И за одну неделю, в течение которой они встречались урывками — то утром, то днем, то вечером, это нехитрое колдовство увенчалось успехом.
Как-то в апреле, в субботу вечером, Клайд довольно поздно вернулся домой после дальней прогулки (он предпринял ее, чтобы избежать обычных своих обязанностей во время субботнего молитвенного собрания) и нашел отца и мать встревоженными исчезновением Эсты. Она, по обыкновению, играла на органе и пела во время этого собрания и казалась такой же, как всегда. Потом она ушла в свою комнату, сказав, что чувствует себя не совсем хорошо и рано ляжет в постель.

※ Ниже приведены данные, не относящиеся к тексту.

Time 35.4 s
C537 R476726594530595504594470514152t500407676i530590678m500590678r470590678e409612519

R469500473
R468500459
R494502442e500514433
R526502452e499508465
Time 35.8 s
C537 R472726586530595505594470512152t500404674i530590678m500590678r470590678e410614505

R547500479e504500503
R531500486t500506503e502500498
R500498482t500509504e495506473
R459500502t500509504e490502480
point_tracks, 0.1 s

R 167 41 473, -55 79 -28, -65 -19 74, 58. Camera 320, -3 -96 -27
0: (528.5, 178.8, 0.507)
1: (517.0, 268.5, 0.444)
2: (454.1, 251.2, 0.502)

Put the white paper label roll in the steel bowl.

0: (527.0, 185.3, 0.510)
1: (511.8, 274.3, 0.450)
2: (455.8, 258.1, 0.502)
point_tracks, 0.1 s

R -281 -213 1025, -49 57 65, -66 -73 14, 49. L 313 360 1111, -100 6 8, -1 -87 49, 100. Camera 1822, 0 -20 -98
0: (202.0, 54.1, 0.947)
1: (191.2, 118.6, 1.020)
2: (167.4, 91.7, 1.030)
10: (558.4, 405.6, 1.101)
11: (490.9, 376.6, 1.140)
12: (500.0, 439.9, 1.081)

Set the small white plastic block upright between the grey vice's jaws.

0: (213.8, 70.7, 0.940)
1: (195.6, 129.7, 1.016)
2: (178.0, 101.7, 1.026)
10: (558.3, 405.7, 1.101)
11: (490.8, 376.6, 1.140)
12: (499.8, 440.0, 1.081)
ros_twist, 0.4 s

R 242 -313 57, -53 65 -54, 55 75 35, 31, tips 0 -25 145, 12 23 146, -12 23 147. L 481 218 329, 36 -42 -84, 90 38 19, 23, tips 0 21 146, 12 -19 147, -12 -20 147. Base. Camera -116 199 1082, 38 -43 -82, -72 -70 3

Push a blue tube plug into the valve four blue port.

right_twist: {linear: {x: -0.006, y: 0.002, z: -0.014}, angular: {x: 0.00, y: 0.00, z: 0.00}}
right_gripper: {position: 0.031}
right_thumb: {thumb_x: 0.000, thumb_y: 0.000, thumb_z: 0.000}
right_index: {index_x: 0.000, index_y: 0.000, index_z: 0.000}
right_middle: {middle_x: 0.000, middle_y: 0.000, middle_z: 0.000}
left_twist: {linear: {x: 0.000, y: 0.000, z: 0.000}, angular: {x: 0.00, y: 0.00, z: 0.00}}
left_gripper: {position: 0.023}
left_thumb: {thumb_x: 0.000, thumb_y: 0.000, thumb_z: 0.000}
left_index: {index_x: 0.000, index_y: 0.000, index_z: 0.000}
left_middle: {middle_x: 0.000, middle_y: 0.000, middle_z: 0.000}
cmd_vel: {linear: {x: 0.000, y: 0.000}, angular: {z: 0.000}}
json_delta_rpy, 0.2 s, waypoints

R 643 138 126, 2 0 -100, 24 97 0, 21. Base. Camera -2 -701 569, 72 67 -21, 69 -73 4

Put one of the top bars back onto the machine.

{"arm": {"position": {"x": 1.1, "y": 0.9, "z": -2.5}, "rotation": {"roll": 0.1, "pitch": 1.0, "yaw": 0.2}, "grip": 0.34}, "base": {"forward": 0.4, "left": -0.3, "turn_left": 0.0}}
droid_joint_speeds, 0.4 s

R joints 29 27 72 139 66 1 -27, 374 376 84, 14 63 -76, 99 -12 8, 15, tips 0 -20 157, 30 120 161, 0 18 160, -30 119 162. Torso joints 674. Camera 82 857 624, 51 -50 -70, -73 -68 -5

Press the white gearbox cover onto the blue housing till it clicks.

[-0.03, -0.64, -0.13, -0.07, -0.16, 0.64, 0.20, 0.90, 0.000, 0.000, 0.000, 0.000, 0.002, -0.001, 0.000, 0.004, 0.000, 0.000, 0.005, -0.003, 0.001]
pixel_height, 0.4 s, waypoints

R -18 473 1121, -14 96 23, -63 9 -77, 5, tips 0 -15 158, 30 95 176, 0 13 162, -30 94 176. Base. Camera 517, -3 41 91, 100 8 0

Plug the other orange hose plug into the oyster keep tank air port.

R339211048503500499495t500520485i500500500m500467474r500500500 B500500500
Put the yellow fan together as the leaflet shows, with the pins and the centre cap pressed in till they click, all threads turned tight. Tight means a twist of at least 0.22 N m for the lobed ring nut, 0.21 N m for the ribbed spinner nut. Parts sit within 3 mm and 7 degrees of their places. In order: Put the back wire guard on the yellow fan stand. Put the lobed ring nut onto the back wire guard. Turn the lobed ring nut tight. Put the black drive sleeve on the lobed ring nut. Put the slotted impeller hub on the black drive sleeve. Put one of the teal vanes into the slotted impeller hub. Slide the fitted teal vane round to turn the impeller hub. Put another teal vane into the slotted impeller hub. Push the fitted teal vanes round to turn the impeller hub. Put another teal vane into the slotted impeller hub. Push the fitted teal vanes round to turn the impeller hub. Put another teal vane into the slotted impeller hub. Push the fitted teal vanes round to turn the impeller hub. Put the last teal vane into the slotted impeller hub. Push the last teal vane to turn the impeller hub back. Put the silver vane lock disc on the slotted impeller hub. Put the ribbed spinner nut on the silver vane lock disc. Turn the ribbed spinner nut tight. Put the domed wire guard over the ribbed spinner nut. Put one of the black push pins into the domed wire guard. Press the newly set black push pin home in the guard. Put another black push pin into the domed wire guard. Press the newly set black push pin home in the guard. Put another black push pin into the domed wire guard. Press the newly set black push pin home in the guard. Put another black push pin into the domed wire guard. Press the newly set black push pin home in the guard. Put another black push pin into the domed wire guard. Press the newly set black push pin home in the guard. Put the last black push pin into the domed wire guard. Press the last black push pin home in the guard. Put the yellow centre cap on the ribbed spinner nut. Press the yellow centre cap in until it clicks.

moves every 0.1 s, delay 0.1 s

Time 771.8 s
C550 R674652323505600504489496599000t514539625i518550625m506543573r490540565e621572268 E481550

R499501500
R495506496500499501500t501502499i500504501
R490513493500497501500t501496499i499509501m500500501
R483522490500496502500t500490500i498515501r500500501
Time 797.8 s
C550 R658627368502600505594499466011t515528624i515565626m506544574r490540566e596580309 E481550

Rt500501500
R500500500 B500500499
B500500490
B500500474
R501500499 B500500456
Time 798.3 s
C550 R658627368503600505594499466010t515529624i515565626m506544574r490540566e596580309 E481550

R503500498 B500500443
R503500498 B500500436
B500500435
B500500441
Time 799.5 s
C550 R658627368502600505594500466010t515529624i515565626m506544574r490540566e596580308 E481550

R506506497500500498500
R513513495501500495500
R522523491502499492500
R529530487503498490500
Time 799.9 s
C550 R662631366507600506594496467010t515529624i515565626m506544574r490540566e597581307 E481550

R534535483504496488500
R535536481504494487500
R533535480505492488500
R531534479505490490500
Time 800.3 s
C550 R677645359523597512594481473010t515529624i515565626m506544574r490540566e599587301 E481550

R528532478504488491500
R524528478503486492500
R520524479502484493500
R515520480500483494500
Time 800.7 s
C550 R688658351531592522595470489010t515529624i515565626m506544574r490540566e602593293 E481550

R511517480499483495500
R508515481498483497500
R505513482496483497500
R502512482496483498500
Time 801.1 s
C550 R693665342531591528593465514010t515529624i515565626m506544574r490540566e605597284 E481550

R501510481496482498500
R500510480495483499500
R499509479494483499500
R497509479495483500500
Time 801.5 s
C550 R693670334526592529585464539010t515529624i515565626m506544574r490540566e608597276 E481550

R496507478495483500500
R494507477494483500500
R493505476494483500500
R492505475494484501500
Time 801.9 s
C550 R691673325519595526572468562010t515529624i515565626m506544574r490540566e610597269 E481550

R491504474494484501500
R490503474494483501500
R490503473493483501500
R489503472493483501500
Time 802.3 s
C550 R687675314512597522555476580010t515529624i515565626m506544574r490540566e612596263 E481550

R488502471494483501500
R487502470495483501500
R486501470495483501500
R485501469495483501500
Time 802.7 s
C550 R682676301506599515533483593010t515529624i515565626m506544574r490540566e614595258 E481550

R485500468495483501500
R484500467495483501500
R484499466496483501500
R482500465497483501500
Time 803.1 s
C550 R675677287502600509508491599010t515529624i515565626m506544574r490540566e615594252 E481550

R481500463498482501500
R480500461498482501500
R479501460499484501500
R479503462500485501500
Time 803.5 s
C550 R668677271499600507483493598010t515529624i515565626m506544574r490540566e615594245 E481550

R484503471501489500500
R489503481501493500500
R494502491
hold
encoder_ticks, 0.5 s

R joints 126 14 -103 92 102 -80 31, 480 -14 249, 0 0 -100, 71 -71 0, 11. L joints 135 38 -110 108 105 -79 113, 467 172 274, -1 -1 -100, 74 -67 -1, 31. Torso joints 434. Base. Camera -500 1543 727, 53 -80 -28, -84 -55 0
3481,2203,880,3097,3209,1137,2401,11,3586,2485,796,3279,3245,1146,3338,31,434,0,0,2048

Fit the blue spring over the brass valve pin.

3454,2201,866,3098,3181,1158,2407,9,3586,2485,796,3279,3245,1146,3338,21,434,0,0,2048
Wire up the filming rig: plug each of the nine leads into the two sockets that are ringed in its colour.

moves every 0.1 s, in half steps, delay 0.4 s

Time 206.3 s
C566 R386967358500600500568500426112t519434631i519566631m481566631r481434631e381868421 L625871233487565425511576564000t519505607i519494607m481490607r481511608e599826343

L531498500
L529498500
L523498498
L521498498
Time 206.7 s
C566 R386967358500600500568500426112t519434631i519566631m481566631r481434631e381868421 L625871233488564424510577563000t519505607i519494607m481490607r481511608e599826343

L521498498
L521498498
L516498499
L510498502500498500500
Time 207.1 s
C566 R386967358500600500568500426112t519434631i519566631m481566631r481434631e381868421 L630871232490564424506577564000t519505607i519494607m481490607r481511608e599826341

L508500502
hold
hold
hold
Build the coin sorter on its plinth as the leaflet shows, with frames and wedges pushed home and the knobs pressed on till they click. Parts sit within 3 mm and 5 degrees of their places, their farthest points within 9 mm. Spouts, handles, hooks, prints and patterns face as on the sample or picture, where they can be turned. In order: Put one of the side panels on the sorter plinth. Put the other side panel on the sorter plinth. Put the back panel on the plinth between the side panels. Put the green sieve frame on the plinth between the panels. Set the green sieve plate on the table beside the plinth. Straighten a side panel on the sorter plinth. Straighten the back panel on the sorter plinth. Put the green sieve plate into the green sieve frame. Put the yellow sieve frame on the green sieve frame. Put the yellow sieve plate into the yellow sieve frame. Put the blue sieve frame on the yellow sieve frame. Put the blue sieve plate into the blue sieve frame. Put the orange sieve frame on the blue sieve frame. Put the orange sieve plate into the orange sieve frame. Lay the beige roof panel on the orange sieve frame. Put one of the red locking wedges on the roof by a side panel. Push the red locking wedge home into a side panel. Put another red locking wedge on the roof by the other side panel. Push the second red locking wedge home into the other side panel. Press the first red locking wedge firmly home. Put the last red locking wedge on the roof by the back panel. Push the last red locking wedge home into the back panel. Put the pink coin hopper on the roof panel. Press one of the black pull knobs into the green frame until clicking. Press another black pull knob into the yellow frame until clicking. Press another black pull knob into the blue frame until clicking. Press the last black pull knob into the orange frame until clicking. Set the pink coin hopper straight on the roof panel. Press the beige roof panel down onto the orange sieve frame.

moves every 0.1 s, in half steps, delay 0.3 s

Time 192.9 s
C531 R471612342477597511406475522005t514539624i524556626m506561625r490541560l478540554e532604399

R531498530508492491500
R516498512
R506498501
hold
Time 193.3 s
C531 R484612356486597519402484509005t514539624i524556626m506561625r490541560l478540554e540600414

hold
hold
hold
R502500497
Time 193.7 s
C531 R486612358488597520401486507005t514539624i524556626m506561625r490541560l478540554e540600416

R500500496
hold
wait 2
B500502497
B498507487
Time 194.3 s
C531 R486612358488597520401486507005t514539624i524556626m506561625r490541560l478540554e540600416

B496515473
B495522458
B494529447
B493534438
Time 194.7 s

Но в одиннадцать часов, как раз перед возвращением Клайда, мать случайно заглянула в комнату Эсты и обнаружила, что ее нет ни там, ни где-либо поблизости. Какая-то перемена в комнате — не видно было платьев и некоторых мелочей, исчез старый чемодан — привлекла внимание матери. Обыскали весь дом и убедились, что Эсты нигде нет; тогда Эйса вышел на улицу и прошел по ней из конца в конец. Эста иногда гуляла одна или просто выходила в свободное время посидеть под окнами миссии.
Но и эти поиски были тщетны. Тогда Клайд и отец прошли до угла и дальше по Миссури-авеню. Эсты нигде не было. В полночь они вернулись, и тогда, разумеется, волнение в доме еще более возросло.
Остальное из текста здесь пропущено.